Handling the media was an even all by itself, sheriff says
For the Douglas County Sheriff’s Office, dealing with the news media in the aftermath of the skiing death of celebrity Sonny Bono was an event in itself.
Sheriff Ron Pierini started his day Tuesday fielding pre-dawn telephone calls about the congressman’s fatal accident at Heavenly Ski Resort. He ended the day with a satellite appearance on the “Larry King Live” show.
“It’s a high profile case,” Pierini said. “I think one of the things I appreciate most is my staff. They did an excellent job putting the case together.”
In addition to investigating Bono’s fatal skiing accident for any signs of foul play, the DCSO also acts as the county coroner’s office.
“We had a double role to perform, and my staff did an outstanding job of keeping me abreast of what was going on,” he said.
Pierini said he had 10 officers working on the investigation, including himself.
“Dealing with the media is a major event in itself,” Pierini said. “There’s no way I could have done the job I did without them.”
Pierini said he believed interest in the tragedy was magnified by the Dec. 31 death of Michael Kennedy in a similar accident.
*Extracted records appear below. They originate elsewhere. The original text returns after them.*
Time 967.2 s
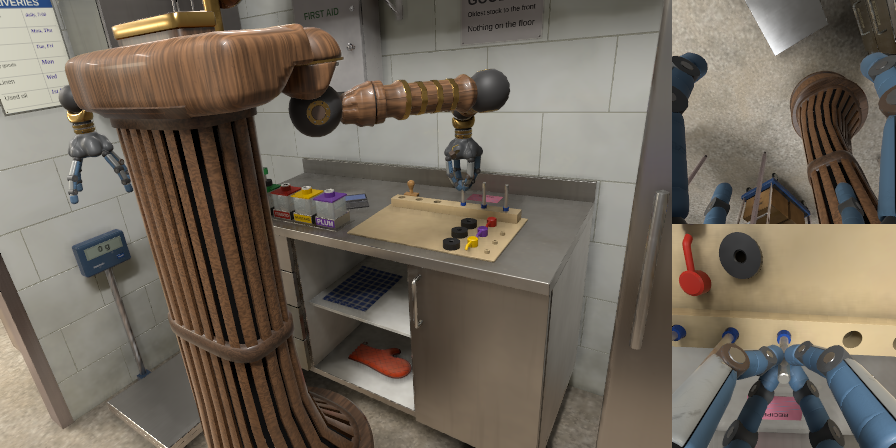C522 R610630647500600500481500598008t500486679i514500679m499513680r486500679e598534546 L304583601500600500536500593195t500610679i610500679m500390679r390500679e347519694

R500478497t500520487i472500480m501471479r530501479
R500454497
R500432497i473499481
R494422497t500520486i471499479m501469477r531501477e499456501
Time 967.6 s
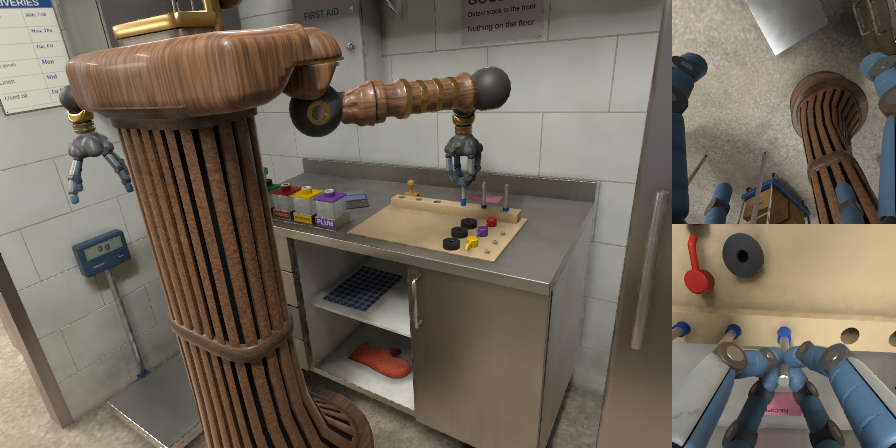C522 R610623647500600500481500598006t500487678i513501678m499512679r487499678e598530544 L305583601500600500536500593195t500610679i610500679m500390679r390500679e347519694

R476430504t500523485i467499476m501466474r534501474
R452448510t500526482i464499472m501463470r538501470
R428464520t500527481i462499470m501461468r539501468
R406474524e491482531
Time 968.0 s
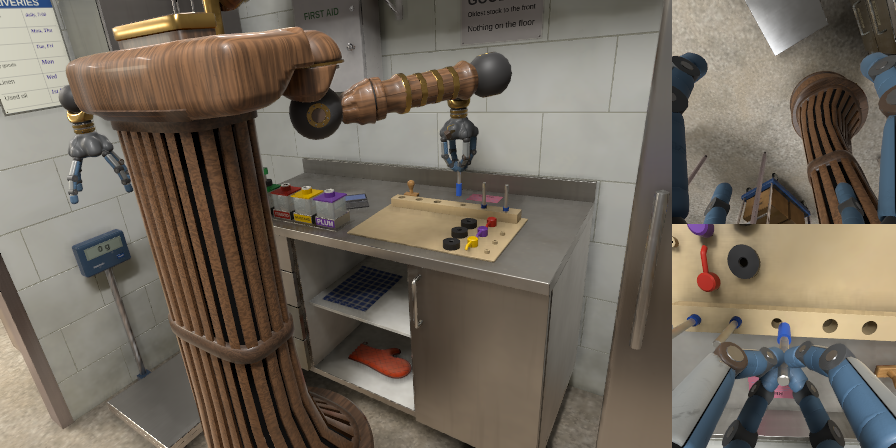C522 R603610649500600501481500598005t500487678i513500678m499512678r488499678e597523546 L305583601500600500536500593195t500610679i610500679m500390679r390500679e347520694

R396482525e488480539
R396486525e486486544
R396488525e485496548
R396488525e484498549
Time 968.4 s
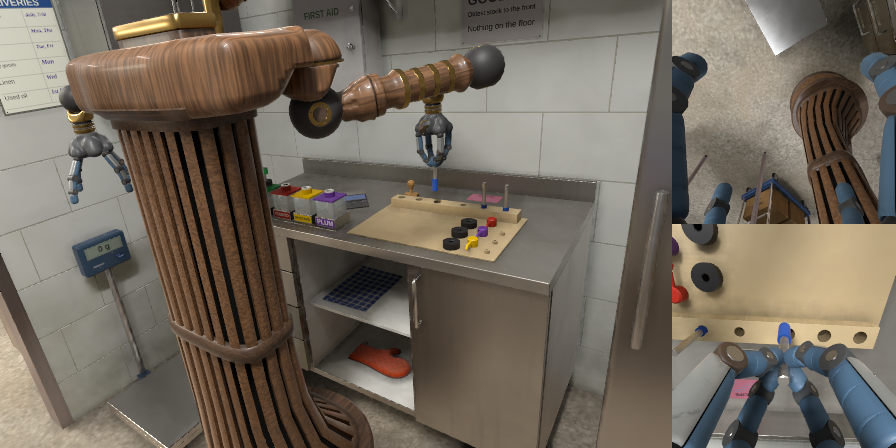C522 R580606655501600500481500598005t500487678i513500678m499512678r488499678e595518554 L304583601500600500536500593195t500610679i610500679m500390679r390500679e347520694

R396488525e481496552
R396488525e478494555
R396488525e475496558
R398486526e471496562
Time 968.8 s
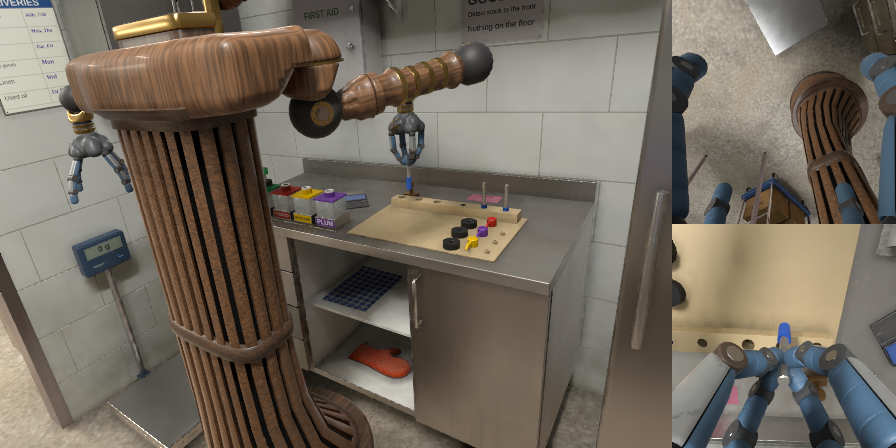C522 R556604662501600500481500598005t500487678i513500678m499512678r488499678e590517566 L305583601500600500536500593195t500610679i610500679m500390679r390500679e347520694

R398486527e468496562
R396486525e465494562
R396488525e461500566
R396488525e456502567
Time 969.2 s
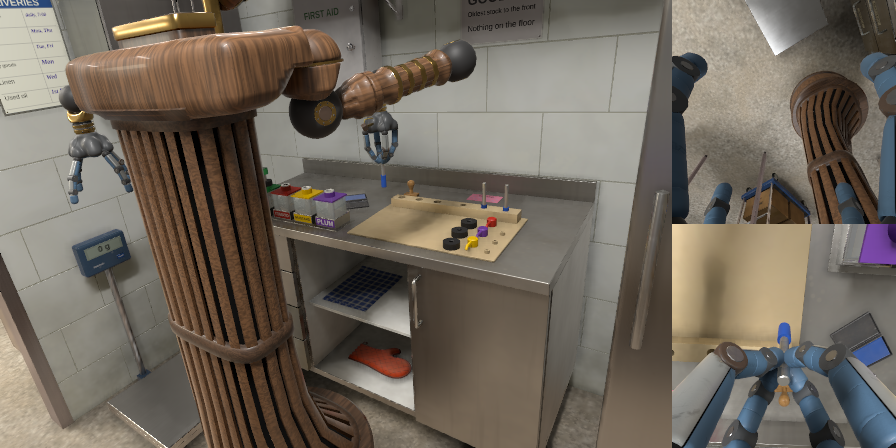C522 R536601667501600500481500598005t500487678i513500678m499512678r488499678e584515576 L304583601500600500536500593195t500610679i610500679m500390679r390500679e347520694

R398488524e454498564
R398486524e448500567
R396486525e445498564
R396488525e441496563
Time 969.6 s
“There was a real parallel,” Pierini said. “The incidents happened twice in one week with high-profile people. The media was interested in ascertaining all the details.”
The sheriff’s department and Heavenly Ski Resort held several news conferences on Tuesday, attracting reporters and television crews from all over.
“We probably had 50 people in the media room and at least eight or nine satellite trucks,” he said. “I think the media is somewhat satisfied. We were fast and accurate with the details and covered every base we know. If we didn’t know an answer, we researched it between news conferences.”
Pierini said he was asked several questions about Bono’s blood alcohol content, information which won’t be available for three weeks. The autopsy was performed by the Washoe County coroner’s office in Reno.
“We worked well with the people at Heavenly Valley. They have a lot of faith in this organization as we do in theirs,” the sheriff said.
“It’s a hard job,” Pierini said, “especially dealing with the family. I heard nothing but praise from people around Mr. Bono’s staff, saying how much empathy our officers had for the family, especially with his wife Mary.”